Meta AI has recently made a significant open-source release of the basic multimodal language model named SPIRIT LM. This model can freely mix text and speech, opening up new possibilities for multimodal tasks involving audio and text.
SPIRIT LM is based on a pre-trained text language model with 7 billion parameters. Through continuous training on text and speech units, it extends to the speech modality. It can understand and generate text like a text large model, and at the same time, it can also understand and generate speech. It can even mix text and speech together to create various amazing effects! For example, you can use it for speech recognition to convert speech into text; you can also use it for speech synthesis to convert text into speech; and you can use it for speech classification to determine what emotion a segment of speech expresses.
Even more impressively, SPIRIT LM is especially good at "emotional expression"! It can recognize and generate various different speech intonations and styles, making the AI's voice sound more natural and emotional.
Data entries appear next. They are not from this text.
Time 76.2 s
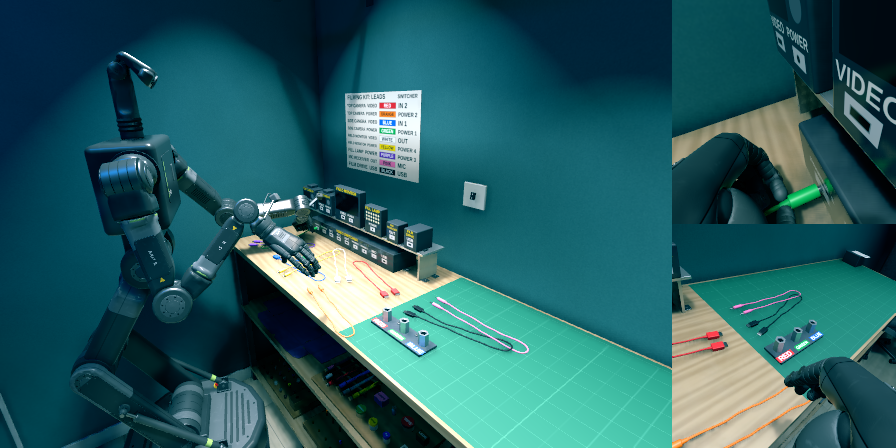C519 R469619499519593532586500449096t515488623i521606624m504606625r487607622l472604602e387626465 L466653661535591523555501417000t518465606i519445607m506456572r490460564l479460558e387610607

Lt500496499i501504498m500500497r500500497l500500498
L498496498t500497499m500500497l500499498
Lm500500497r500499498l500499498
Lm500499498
You can imagine that the speech generated by SPIRIT LM is no longer that cold robotic voice but sounds like a real person speaking, full of joys, sorrows, angers, and happiness!
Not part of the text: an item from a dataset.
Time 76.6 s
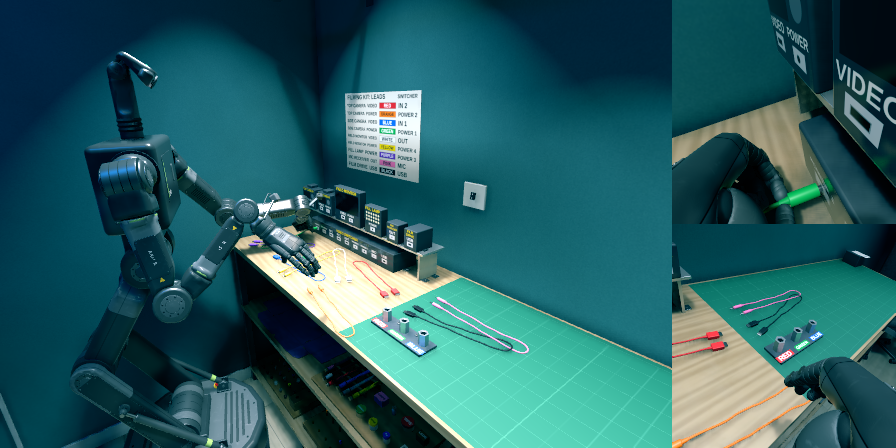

To enable AI to better be "expressive with both voice and emotion", Meta's researchers have specifically developed two versions of SPIRIT LM:
"Base Version" (BASE): This version mainly focuses on the phoneme information of speech, that is, the "basic components" of speech.
"Expressive Version" (EXPRESSIVE): In addition to phoneme information, this version also incorporates intonation and style information, which can make the AI's voice more vivid and expressive.
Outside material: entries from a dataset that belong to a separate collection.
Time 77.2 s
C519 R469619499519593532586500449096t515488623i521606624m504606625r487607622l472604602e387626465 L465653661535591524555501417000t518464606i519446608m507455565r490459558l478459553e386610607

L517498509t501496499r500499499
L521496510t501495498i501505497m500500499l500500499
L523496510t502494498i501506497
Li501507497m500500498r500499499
So, how does SPIRIT LM achieve all of this?
Simply put, SPIRIT LM is trained based on Meta's previously released super-powerful text large model, LLAMA2. The researchers "fed" a large amount of text and speech data to LLAMA2 and adopted a special "interleaved training" method to enable LLAMA2 to learn the rules of both text and speech simultaneously.
To test the "emotional expression" ability of SPIRIT LM, Meta's researchers have specifically designed a new test benchmark - the "Speech-Text Sentiment Preservation Benchmark" (STSP). This test benchmark contains various speech and text prompts expressing different emotions and is used to test whether an AI model can accurately recognize and generate speech and text with corresponding emotions. The results show that the "Expressive Version" of SPIRIT LM performs excellently in terms of sentiment preservation and is currently the first AI model capable of preserving emotional information across modalities!
Of course, Meta's researchers also admit that SPIRIT LM still has many areas that need improvement. For example, SPIRIT LM currently only supports English and will need to be extended to other languages in the future; the scale of the SPIRIT LM model is not large enough and will need to continue to be expanded in the future to enhance the model's performance.
SPIRIT LM is a major breakthrough by Meta in the field of AI. It has opened the door for us to the "expressive with both voice and emotion" AI world. It is believed that in the near future, we will see more interesting applications developed based on SPIRIT LM, enabling AI to not only be eloquent but also express emotions like a real person, and communicate with us more naturally and cordially!